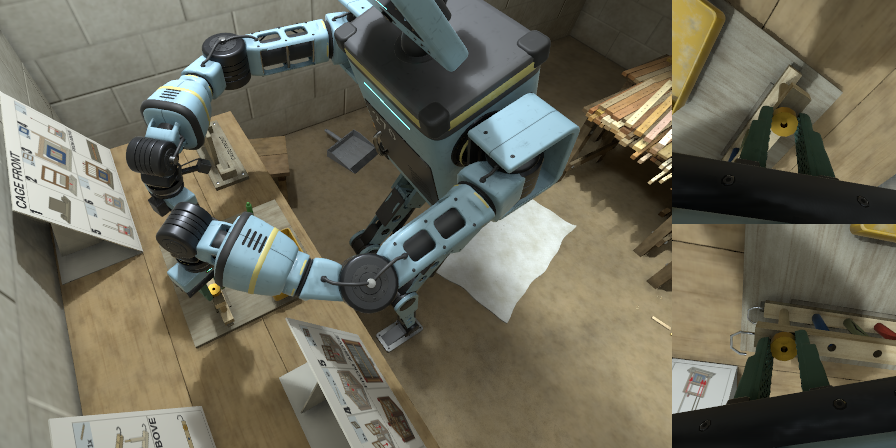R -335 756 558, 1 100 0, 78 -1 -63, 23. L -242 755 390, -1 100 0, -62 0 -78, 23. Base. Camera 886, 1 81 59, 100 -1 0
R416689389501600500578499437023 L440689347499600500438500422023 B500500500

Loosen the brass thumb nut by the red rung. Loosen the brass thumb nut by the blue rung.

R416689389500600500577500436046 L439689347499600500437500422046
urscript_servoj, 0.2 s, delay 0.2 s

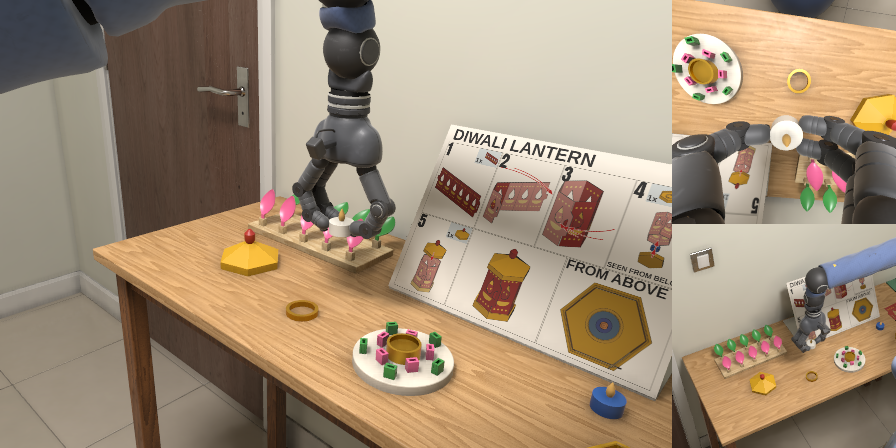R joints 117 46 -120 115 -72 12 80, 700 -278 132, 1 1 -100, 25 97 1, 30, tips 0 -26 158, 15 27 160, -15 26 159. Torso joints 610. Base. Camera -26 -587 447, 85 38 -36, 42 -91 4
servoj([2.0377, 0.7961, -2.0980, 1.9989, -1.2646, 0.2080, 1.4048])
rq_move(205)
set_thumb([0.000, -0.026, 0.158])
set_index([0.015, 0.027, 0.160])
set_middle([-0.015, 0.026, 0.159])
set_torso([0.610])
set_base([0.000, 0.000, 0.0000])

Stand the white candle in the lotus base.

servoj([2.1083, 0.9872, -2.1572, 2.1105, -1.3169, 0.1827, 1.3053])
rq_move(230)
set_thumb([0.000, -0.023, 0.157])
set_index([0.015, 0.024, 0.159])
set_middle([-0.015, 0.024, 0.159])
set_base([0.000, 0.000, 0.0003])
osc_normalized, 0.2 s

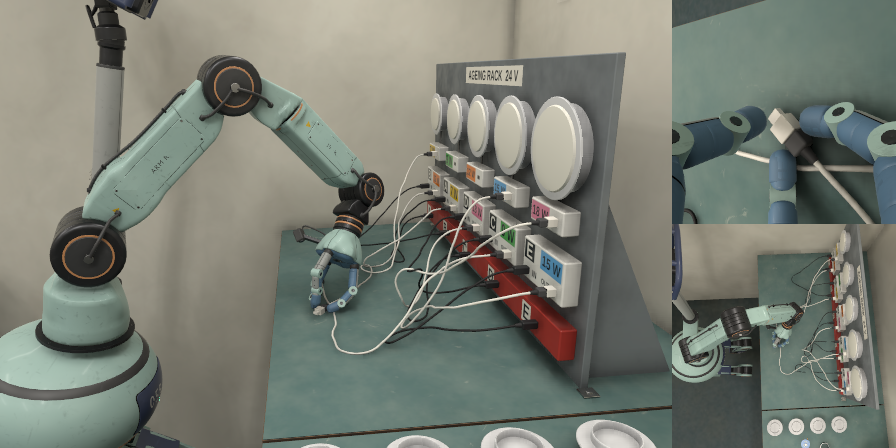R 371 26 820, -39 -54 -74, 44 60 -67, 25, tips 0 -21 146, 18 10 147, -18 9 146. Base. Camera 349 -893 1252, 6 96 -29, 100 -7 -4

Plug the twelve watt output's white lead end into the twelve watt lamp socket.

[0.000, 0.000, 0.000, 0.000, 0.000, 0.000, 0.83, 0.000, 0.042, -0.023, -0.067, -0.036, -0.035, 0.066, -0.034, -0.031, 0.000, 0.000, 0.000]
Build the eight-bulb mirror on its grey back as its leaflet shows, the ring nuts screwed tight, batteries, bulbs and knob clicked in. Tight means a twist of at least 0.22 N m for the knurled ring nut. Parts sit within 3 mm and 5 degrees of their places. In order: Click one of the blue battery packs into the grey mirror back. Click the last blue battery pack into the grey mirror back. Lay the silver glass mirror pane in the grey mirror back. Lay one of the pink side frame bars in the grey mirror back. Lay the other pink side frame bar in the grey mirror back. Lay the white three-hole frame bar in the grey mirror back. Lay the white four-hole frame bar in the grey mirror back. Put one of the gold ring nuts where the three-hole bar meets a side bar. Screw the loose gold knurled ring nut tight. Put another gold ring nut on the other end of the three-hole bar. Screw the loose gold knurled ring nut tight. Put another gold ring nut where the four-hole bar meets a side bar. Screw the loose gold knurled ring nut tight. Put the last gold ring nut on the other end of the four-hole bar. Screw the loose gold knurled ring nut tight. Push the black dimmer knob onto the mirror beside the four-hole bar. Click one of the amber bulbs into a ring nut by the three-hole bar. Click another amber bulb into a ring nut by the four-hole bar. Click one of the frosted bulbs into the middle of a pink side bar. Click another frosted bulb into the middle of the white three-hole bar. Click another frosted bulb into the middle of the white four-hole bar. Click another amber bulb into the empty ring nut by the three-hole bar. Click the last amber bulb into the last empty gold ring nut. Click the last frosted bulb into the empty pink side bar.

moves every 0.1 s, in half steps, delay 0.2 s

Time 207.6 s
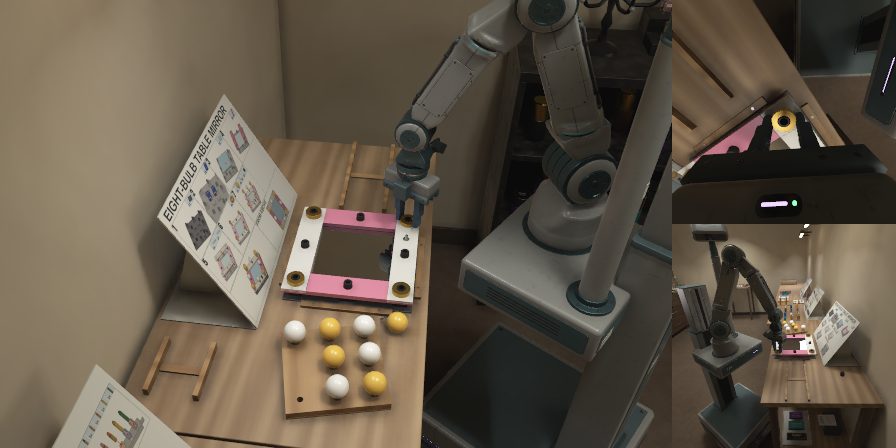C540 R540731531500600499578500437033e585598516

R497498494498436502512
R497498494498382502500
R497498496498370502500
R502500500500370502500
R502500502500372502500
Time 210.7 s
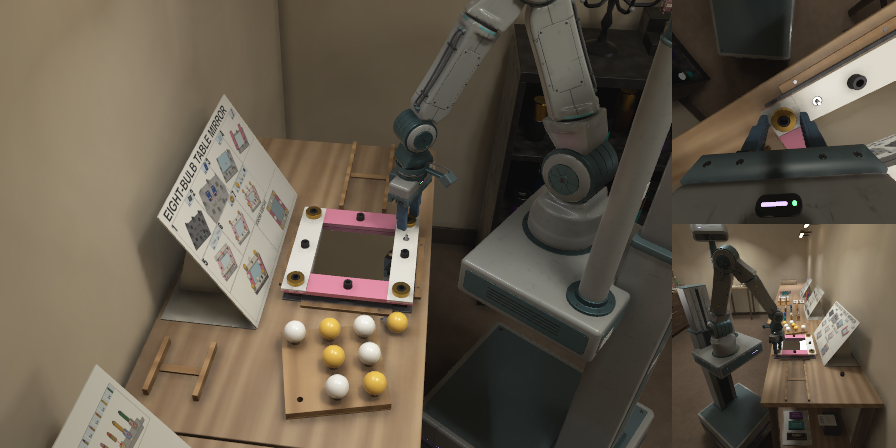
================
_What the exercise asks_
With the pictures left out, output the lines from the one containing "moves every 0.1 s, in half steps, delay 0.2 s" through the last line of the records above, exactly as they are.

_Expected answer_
moves every 0.1 s, in half steps, delay 0.2 s

Time 207.6 s
C540 R540731531500600499578500437033e585598516

R497498494498436502512
R497498494498382502500
R497498496498370502500
R502500500500370502500
R502500502500372502500
Time 210.7 s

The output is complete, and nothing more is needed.